The simplest levels of measurement are nominal and ordinal data. These are both types of categorical data that take useful but imprecise measures of a variable. They are easier to work with but offer less accurate insights. Building on these are interval data and ratio data, which are both types of numerical data. While these are more complex, they can offer much richer insights.
- Nominal data is the simplest (and most imprecise) data type. It uses labels to identify values, without quantifying how those values relate to one another e.g. employment status, blood type, eye color, or nationality.
- Ordinal dataalso labels data but introduces the concept of ranking. A dataset of different qualification types is an example of ordinal data because it contains an explicit, increasing hierarchy, e.g. High School Diploma, Bachelor’s, Master’s, Ph.D., etc.
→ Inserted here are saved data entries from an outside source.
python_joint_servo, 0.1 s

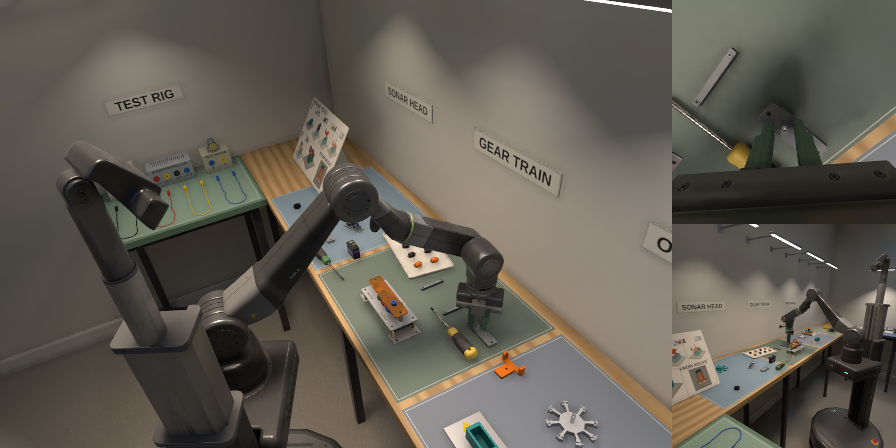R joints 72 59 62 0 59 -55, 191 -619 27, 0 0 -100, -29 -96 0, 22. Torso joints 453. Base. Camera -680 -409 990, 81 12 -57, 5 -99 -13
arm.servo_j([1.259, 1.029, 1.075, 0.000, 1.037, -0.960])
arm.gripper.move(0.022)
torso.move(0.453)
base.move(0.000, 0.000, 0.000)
- Interval data categorizes and ranks data, and introduces precise and continuous intervals, e.g. temperature measurements in Fahrenheit and Celsius, or the pH scale. Interval data always lack what’s known as a ‘true zero.’ In short, this means that interval data can contain negative values and that a measurement of ‘zero’ can represent a quantifiable measure of something.
- Ratio data categorizes and ranks data, and uses continuous intervals (like interval data). However, it also has a true zero, which interval data does not. Essentially, this means that when a variable is equal to zero, there is none of this variable. An example of ratio data would be temperature measured on the Kelvin scale, for which there is no measurement below absolute zero (which represents a total absence of heat).
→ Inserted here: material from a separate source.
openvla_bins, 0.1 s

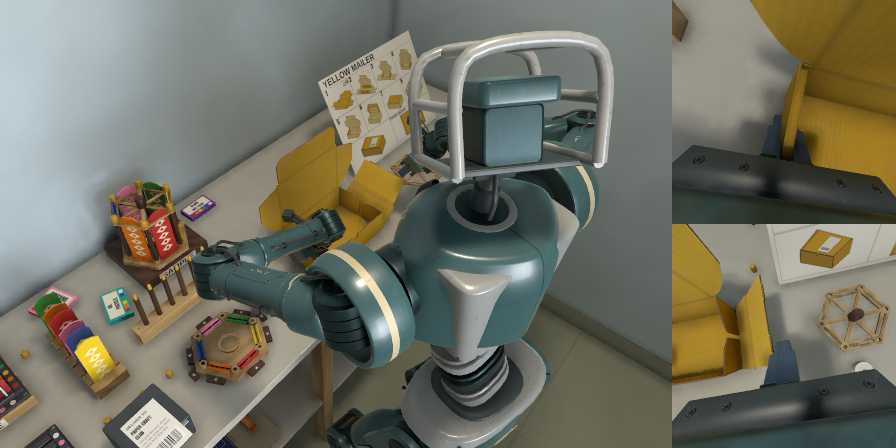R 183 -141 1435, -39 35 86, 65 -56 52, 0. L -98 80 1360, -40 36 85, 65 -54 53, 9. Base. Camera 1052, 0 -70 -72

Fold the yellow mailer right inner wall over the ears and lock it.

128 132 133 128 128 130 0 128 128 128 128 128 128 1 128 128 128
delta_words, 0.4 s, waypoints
Why do the different levels of measurement matter?
Distinguishing between the different levels of measurement helps you decide which statistical technique to use for analysis. For example, data analysts commonly use descriptive techniques (for summarizing the characteristics of a dataset) and inferential techniques (to infer broader meaning from those data). Understanding what level of measurement you have will help narrow down the type of analysis you can carry out. That’s because the level of measurement has implications for the type of calculations that are possible using those data. When collecting data, then, it’s important to first decide what types of insights you require. This will determine which level of measurement to use.
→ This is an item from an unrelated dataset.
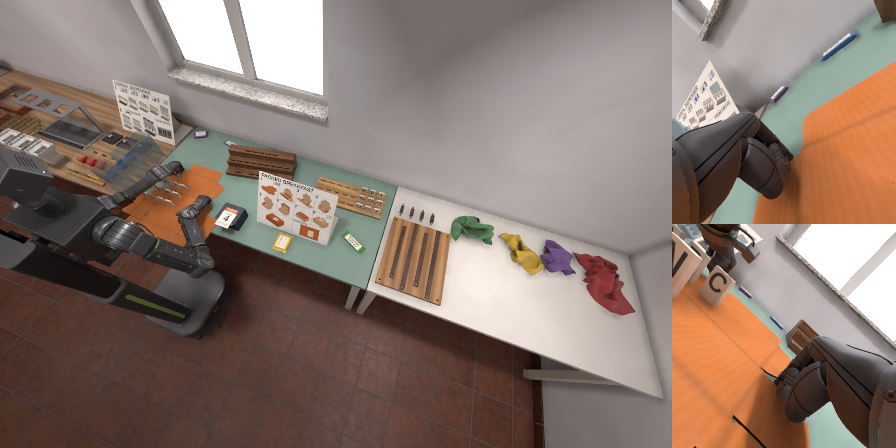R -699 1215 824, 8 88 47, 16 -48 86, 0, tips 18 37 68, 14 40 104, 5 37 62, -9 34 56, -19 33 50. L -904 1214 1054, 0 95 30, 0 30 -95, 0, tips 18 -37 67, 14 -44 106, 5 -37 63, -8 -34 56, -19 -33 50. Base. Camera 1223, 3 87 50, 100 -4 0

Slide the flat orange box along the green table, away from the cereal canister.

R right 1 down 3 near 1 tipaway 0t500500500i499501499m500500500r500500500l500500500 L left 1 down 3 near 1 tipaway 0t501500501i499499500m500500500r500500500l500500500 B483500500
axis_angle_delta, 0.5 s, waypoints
2. What is interval data? A definition
Interval data is a type of quantitative (numerical) data. It groups variables into categories and always uses some kind of ordered scale. Furthermore, interval values are always ordered and separated using an equal measure of distance. A very good example is the Celsius or Fahrenheit temperature scales: each notch on the thermometer directly follows the previous one, and each is the same distance apart. This type of continuous data is useful because it means you can carry out certain mathematical equations, e.g. determining the difference between variables using subtraction and addition. This makes interval data more precise than the levels of measure that come below it, i.e. nominal or ordinal data, which are both non-numeric.
Another distinguishing feature of interval data is that it lacks a ‘true zero.’ Put simply, this means that a measure of zero on an interval scale does not denote the absence of something. By default, this means that zero on an interval scale is simply another variable. For instance, zero Celsius is a measure of temperature that can be preceded by meaningful negative values.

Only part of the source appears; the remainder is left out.